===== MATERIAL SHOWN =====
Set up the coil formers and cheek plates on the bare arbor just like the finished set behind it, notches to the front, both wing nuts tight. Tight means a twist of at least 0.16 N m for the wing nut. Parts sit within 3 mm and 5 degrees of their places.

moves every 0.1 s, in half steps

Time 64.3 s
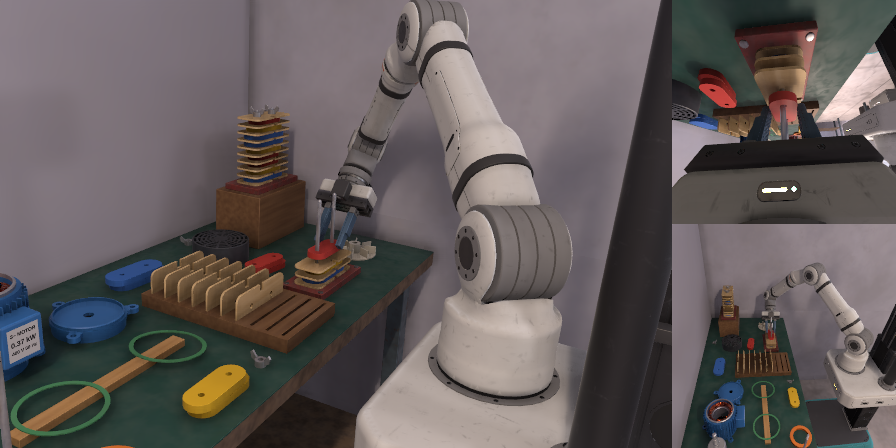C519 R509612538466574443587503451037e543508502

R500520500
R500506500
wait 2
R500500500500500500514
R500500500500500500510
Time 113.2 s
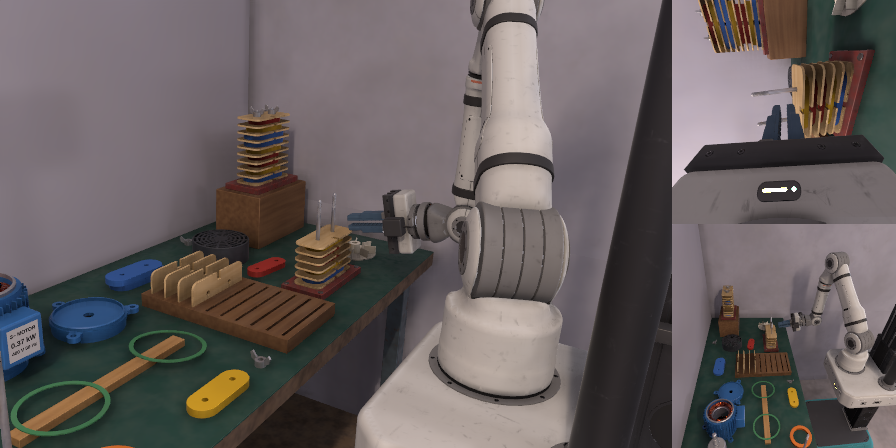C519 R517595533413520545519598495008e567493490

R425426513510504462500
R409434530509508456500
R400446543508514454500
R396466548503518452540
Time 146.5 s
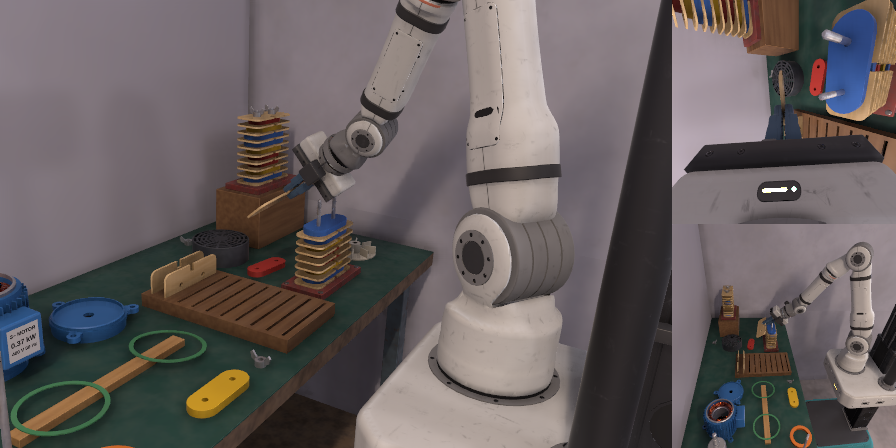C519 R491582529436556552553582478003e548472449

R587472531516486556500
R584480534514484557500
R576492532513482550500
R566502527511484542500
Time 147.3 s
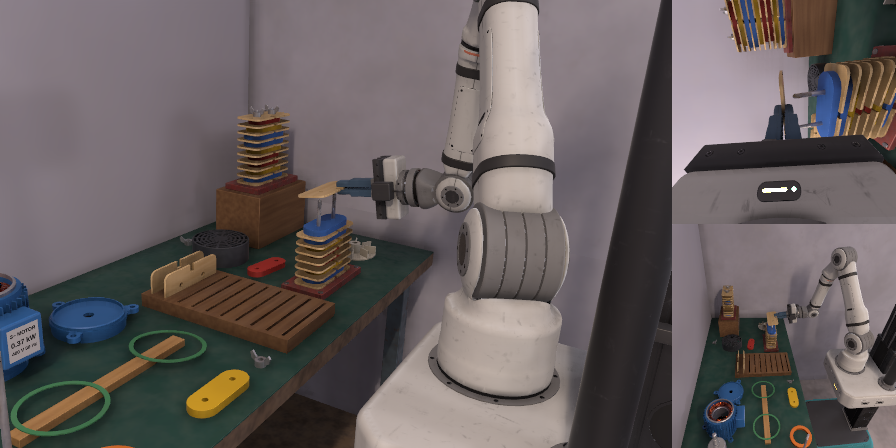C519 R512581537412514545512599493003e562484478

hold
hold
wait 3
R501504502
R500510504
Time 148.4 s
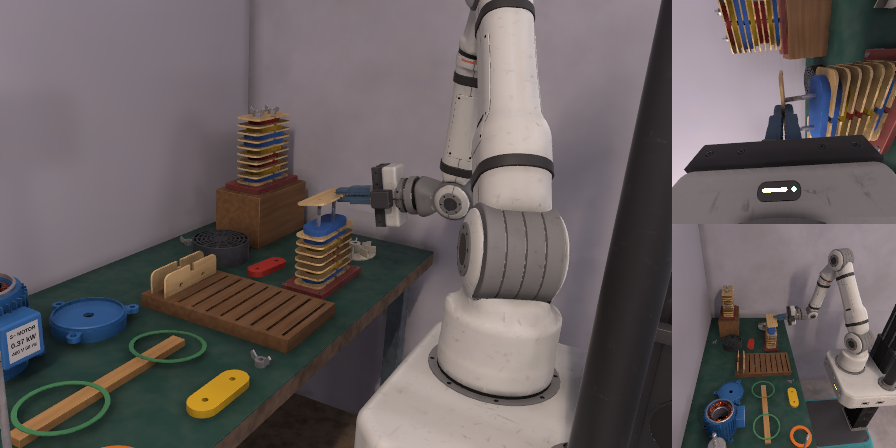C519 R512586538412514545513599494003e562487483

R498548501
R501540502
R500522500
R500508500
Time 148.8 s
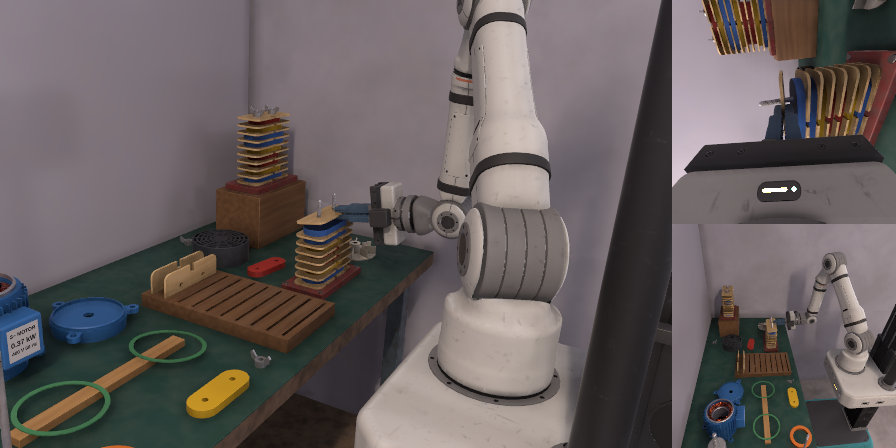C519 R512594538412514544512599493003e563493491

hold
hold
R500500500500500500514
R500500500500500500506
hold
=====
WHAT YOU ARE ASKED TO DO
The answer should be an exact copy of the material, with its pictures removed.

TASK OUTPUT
Set up the coil formers and cheek plates on the bare arbor just like the finished set behind it, notches to the front, both wing nuts tight. Tight means a twist of at least 0.16 N m for the wing nut. Parts sit within 3 mm and 5 degrees of their places.

moves every 0.1 s, in half steps

Time 64.3 s
C519 R509612538466574443587503451037e543508502

R500520500
R500506500
wait 2
R500500500500500500514
R500500500500500500510
Time 113.2 s
C519 R517595533413520545519598495008e567493490

R425426513510504462500
R409434530509508456500
R400446543508514454500
R396466548503518452540
Time 146.5 s
C519 R491582529436556552553582478003e548472449

R587472531516486556500
R584480534514484557500
R576492532513482550500
R566502527511484542500
Time 147.3 s
C519 R512581537412514545512599493003e562484478

hold
hold
wait 3
R501504502
R500510504
Time 148.4 s
C519 R512586538412514545513599494003e562487483

R498548501
R501540502
R500522500
R500508500
Time 148.8 s
C519 R512594538412514544512599493003e563493491

hold
hold
R500500500500500500514
R500500500500500500506
hold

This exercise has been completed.